I leaks sul nuovo prefetto della Casa Pontifica non esistono. Nessuna fuga di notizie. Nessuna anticipazione sul nome prima che esso diventi ufficiale. Solo tante ipotesi che si rincorrono, molto spesso tutte prive di ogni fondamento. Semplicemente perché il nome è da tempo solo nel cuore e nella mente di Benedetto XVI. Sicuramente il Papa, e solo lui, lo conosce da più di un mese, cioè da quando annunciò di voler creare sei nuovi cardinali nel mini Concistoro del 24 novembre scorso e soprattutto di nominare l’ormai ex Prefetto della Casa Pontificia, l’americano James Michael Harvey (foto), arciprete della Basilica Papale di San Paolo Fuori le Mura.
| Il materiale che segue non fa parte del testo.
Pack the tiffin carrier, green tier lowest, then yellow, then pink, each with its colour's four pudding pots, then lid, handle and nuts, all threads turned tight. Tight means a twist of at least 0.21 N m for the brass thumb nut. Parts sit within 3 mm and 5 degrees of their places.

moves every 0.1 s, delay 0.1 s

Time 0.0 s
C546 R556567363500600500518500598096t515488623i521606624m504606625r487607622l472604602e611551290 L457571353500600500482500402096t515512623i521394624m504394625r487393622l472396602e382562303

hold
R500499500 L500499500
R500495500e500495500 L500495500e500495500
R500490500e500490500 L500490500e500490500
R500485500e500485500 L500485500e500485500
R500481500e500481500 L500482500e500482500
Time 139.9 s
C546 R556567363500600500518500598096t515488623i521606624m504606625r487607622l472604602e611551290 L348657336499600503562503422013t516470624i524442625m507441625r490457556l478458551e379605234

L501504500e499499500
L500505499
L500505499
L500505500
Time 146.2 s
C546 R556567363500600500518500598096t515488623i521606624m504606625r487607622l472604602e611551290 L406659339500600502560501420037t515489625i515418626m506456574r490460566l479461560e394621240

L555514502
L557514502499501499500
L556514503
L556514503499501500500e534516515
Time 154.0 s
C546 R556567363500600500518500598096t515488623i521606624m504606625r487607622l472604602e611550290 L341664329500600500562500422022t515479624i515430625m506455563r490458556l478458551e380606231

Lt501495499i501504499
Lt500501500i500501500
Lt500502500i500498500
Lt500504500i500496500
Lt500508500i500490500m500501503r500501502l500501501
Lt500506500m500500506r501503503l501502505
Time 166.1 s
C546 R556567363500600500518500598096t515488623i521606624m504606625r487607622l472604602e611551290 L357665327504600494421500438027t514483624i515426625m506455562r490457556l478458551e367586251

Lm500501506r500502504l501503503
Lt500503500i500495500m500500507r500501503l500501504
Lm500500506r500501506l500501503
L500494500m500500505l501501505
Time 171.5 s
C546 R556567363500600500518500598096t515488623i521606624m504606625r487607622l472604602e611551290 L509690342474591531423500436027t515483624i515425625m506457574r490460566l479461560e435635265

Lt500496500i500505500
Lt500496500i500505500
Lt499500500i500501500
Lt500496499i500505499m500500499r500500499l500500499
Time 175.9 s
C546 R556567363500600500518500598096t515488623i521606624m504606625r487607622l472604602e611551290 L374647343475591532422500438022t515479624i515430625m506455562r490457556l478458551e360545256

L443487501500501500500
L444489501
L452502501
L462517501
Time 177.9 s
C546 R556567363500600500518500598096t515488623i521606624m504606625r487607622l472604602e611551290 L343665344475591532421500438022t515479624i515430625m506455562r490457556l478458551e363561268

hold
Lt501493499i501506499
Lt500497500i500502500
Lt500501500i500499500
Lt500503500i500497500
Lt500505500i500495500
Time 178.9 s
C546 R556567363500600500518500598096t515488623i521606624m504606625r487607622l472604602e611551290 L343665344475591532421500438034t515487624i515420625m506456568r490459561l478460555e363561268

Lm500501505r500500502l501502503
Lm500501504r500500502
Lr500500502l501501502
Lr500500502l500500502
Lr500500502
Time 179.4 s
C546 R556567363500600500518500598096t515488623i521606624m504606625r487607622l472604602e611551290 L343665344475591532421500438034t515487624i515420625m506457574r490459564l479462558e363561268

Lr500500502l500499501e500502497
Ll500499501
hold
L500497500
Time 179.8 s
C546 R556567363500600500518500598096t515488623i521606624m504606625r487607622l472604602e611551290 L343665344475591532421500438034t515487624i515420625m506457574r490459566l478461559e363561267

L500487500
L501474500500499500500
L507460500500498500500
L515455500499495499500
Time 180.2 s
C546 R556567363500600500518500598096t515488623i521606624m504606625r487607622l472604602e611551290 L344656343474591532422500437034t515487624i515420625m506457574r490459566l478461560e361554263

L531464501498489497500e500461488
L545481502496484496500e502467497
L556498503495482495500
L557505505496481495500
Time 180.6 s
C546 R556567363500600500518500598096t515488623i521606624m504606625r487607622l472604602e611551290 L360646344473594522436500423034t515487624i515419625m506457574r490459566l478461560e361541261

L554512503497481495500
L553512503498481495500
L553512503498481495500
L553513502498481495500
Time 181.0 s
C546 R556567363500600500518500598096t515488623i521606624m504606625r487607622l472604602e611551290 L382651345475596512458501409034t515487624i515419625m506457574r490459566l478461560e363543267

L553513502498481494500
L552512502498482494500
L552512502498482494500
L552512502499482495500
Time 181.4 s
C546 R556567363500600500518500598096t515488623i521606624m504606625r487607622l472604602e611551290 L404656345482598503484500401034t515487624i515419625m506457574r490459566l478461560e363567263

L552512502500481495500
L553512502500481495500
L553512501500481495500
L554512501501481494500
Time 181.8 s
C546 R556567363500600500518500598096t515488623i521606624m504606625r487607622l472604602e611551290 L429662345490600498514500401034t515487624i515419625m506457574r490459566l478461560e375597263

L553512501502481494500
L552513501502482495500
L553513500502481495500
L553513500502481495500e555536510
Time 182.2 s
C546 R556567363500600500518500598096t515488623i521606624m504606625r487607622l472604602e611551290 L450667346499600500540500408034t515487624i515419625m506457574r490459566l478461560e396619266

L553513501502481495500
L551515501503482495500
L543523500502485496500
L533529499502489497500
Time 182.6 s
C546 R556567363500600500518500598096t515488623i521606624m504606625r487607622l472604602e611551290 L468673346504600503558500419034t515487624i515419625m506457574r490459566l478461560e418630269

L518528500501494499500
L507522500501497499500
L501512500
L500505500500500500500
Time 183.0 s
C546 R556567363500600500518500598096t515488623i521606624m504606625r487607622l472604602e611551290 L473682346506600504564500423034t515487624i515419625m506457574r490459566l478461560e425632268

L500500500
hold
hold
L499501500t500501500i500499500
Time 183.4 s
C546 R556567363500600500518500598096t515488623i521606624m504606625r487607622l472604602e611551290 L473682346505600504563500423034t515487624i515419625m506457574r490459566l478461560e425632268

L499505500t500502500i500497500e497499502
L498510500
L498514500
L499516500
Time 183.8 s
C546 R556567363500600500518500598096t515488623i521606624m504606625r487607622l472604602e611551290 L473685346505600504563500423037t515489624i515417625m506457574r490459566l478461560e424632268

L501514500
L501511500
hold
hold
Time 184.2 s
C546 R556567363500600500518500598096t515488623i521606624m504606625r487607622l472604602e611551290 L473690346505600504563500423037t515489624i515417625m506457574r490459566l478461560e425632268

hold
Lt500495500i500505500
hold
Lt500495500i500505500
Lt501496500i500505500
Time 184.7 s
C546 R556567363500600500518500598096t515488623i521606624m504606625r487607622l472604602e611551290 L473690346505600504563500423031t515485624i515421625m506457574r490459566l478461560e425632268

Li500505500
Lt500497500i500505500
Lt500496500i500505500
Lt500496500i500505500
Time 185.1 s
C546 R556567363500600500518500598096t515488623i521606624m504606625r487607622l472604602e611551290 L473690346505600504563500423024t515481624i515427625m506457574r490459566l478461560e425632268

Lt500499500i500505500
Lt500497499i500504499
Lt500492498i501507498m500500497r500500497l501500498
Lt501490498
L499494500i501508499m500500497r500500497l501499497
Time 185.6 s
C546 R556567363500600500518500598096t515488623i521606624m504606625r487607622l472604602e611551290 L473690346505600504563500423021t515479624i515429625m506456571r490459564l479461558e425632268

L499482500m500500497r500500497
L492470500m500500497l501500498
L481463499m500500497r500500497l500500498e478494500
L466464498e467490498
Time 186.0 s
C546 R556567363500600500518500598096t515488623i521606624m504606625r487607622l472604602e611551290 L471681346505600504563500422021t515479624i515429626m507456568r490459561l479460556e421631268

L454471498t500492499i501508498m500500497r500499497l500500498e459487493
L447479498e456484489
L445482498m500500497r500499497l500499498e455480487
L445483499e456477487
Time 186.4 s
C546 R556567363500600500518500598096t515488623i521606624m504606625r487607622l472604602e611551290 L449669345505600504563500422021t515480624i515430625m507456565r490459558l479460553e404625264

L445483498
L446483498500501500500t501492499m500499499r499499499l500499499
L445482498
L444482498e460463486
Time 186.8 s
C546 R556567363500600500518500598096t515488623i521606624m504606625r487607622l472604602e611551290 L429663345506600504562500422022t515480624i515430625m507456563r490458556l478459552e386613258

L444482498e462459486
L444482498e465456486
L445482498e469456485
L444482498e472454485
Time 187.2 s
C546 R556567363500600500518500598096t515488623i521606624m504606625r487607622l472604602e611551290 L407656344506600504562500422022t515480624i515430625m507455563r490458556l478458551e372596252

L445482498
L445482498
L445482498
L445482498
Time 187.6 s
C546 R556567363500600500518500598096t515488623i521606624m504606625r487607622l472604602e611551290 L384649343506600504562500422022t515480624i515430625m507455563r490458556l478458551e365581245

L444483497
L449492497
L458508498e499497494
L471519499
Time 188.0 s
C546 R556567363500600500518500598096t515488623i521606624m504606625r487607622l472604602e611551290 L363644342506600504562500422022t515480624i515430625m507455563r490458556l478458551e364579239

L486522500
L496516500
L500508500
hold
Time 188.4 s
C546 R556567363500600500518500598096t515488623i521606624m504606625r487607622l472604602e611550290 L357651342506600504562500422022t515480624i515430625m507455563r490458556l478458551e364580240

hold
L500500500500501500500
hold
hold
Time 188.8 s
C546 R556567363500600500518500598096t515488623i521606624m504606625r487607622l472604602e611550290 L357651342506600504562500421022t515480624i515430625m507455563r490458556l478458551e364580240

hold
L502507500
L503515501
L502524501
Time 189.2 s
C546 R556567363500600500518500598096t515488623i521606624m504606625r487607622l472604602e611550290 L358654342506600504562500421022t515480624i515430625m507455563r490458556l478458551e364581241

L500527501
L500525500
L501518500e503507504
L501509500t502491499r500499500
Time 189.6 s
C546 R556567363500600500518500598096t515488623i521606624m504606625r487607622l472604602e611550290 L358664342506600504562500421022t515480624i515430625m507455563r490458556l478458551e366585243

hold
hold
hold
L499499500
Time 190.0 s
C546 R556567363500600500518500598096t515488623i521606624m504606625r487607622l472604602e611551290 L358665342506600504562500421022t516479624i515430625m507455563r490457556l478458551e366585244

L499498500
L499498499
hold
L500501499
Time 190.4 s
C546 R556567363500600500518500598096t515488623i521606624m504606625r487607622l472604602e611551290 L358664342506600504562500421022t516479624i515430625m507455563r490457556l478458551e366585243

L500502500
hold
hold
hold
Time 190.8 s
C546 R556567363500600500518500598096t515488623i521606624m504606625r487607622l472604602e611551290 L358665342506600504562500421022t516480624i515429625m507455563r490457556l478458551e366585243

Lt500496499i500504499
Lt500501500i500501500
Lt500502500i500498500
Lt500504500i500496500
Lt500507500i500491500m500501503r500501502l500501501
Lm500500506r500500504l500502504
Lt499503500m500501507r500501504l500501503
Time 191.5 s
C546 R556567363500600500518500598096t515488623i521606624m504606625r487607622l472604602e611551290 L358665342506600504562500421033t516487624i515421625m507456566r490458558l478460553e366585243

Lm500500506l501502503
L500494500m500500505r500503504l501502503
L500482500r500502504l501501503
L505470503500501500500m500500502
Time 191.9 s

Benedetto XVI aveva già il quadro chiaro davanti ai suoi occhi e non aveva certo bisogno di condividerlo con altri. Ecco allora che se esistono i Vatileaks, emersi con tutta la loro ferocia nel libro del giornalista Gianluigi Nuzzi "Sua Santità", non esistono i Papaleaks. E Benedetto XVI i segreti pontifici li sa tenere. "Ormai le nomine dei vescovi si sanno in anticipo - racconta un anziano presule - ed è abbastanza ovvio che a diffonderle sono proprio i successori degli apostoli che non sanno tenere più un cecio in bocca. Quando arriva dalla Nunziatura Apostolica la doppia busta con la nomina di un nuovo vescovo o il trasferimento di un presule dalla guida di una diocesi a un’altra spesso la prima cosa che fa il destinatario non è pregare, come dovrebbe essere, per il nuovo confratello nell’episcopato e affidarlo così alla misericordia del Signore perché sia saggio nella guida del popolo a lui affidato. No, la prima cosa - racconta ancora il presule - è telefonare a qualcuno per spifferare il contenuto della lettera, anticipando l’ufficialità della Santa Sede e violando il segreto pontificio. Ma nessuno, anche e soprattutto nella Chiesa, ha più paura di nulla. Nemmeno del giudizio di Dio".
Benedetto XVI non è nuovo a questo scenario. Sa che gli attacchi peggiori nel corso di più di sette anni e mezzo di pontificato gli sono arrivati proprio da coloro che sono dentro la Chiesa dove, come ha scritto in una celebre lettera inviata a tutti i vescovi della terra, spesso ci si morde e ci si divora a vicenda. E anche il Papa, ricordava sempre Joseph Ratzinger in quel testo, non è immune dal perdere "il diritto alla tolleranza e può pure lui essere trattato con odio senza timore e riserbo".
Benedetto XVI non si illude che sia tutto rose e fiori. "In questi cinquant’anni abbiamo imparato ed esperito - ha affermato l’11 ottobre scorso - che il peccato originale esiste e si traduce, sempre di nuovo, in peccati personali, che possono anche divenire strutture del peccato. Abbiamo visto che nel campo del Signore c’è sempre anche la zizzania. Abbiamo visto che nella rete di Pietro si trovano anche pesci cattivi. Abbiamo visto che la fragilità umana è presente anche nella Chiesa, che la nave della Chiesa sta navigando anche con vento contrario, con tempeste che minacciano la nave e qualche volta abbiamo pensato: il Signore dorme e ci ha dimenticato".
Papa Ratzinger sa che non è così. E lo ha sottolineato nella sua intensa trilogia su Gesù di Nazaret. Sa che la promozione umana è il fine di quel Dio che per i cristiani si fa bambino nella culla di Betlemme, si fa povero e prossimo a tutti. Si fa testimone di quella cattolicità e di quella umiltà che Benedetto XVI indica come unica strada per vivere con coerenza nella Chiesa il messaggio evangelico. Una via che vale per i cardinali, come egli stesso ha affermato con forza nel suo ultimo Concistoro, la settimana scorsa, per i vescovi e i sacerdoti e per i laici. Un cammino da iniziare nuovamente ogni giorno.